I can’t create a relationship with God for my child.

It sounds so basic, right? Actually, at times I tend to think we ignore this one simple concept.

As a parent who feels like they have a serious responsibility to raise up children that love God with all of their heart, I tend to feel like it’s all on me.

I have to say all the right things, do all the right things, create the perfect environment for my child to do the right things. Do you ever feel that pressure as a mom?

Raising Children Who Truly Follow God (It's Not All About You)

A few weeks ago we had a guest minister come and preach at our church. My 11 year old son came home and quietly followed me into my bedroom. He sat down on my bed and said he wanted to talk. Some things that were said in the sermon really stood out to him, and he felt like parts of the sermon were life changing to him.

You know what?

They were.

I spent 11 years, pouring myself into this child, trying to train him up in the way he should go, and it took 45 minutes of hearing someone expound the word of God to really change him. 

The following week Israel was practically perfect. He worked so hard on getting along with his siblings, he was respectful to Sean and me, and he was reading his scriptures without being told. He received so many good checks on his obedience chart from Character Badges!

It helped me to understand -you can’t force these things to happen. You can encourage them, pray for them, spend hours talking to them about the right and wrong way, but ultimately God has to reach down and touch their hearts.

I find it interesting that all of my children heard the same sermon, but only one was really touched by it. The rest left and it was just, well, it was just another sermon.

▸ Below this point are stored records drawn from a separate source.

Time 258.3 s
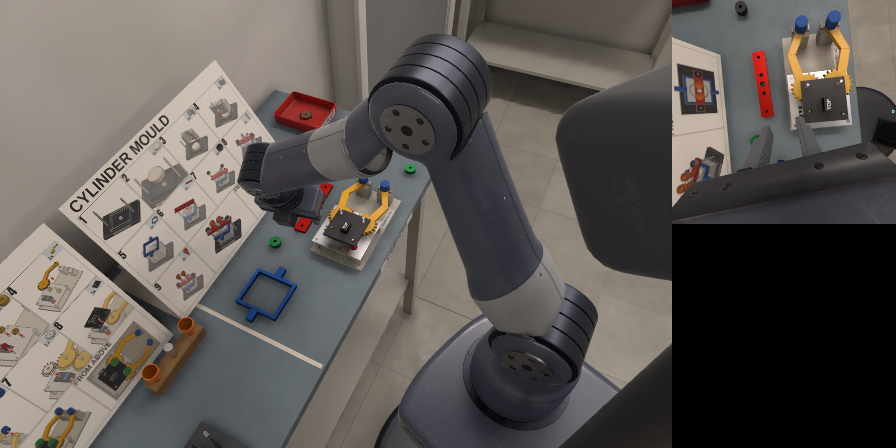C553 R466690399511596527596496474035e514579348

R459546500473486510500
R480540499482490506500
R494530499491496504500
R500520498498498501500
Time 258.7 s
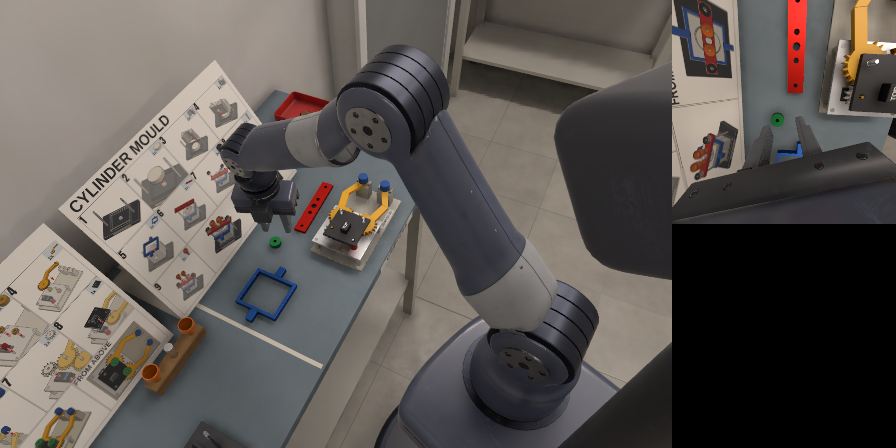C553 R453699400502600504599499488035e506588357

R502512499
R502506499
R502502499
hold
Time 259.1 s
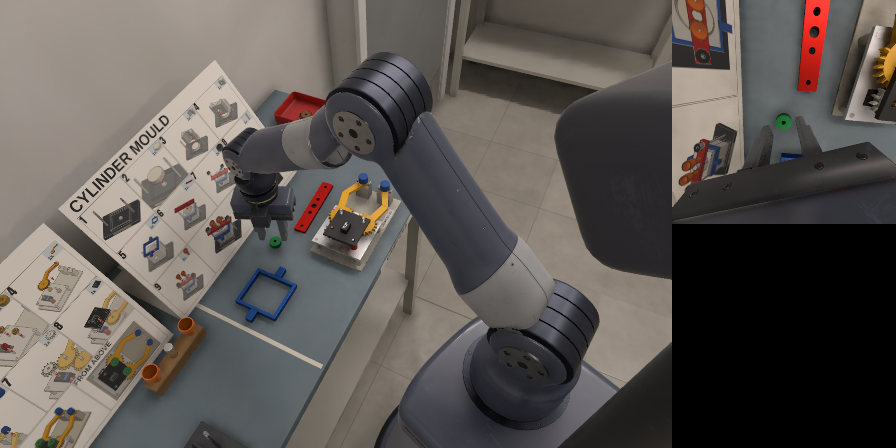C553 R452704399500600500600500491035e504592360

You never know what will touch your child, but we have to keep providing opportunities for these life changing experiences to take place, don’t we?

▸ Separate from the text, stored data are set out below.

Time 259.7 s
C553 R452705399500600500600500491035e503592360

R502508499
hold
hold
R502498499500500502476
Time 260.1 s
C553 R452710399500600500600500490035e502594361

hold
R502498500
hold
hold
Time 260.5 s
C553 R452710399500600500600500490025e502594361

I’m not writing this to encourage moms to sit back and do nothing now. You can’t count on these experiences to happen despite yourself; but be open to letting your children be instructed and changed by people other than yourself, and by situations your not responsible for.

This being said, I’m still grateful for the resources I have used thus far. This isn’t an all or nothing post. It’s mainly a post to encourage you mothers to keep praying for your children, recognizing that sometimes God is bigger than you think, and He will touch your child in a way outside of your plan.

With six children we have spent hours talking about getting along together. It is so exhausting to have children that fight and quarrel all day long. Some of my favorite studies we have done (and will do over again!) are My Brother’s Keeper, and Because I Said So. These teach obedience to parents, and a love for your siblings.

Learning to love your siblings God's way

These studies are great to do together before a school day starts, or in the evening as a family!

A Biblical study of obedience

While these studies are great, it can be easy to do one study and not have your child truly retain what they learn. This is where Character Badges comes in. It’s designed to help you daily build good habits in your children. I find this supports any studies out there you do, because it’s helping train your children in good habits such as respectfulness, diligence, helpfulness, obedience, kindness, etc.

https://characterbadges.com/shop/character-badges-complete-set

Take heart dear mother. You have a huge responsibility to raise your children in the Lord, but God is so merciful to send those who can come alongside us, and reinforce these things to our children, and even present them in a different way. Embrace this. Take courage that you are not alone. Teach your children to respect their pastor, teacher, or mentor over them. A change in your child’s heart might be right around the corner!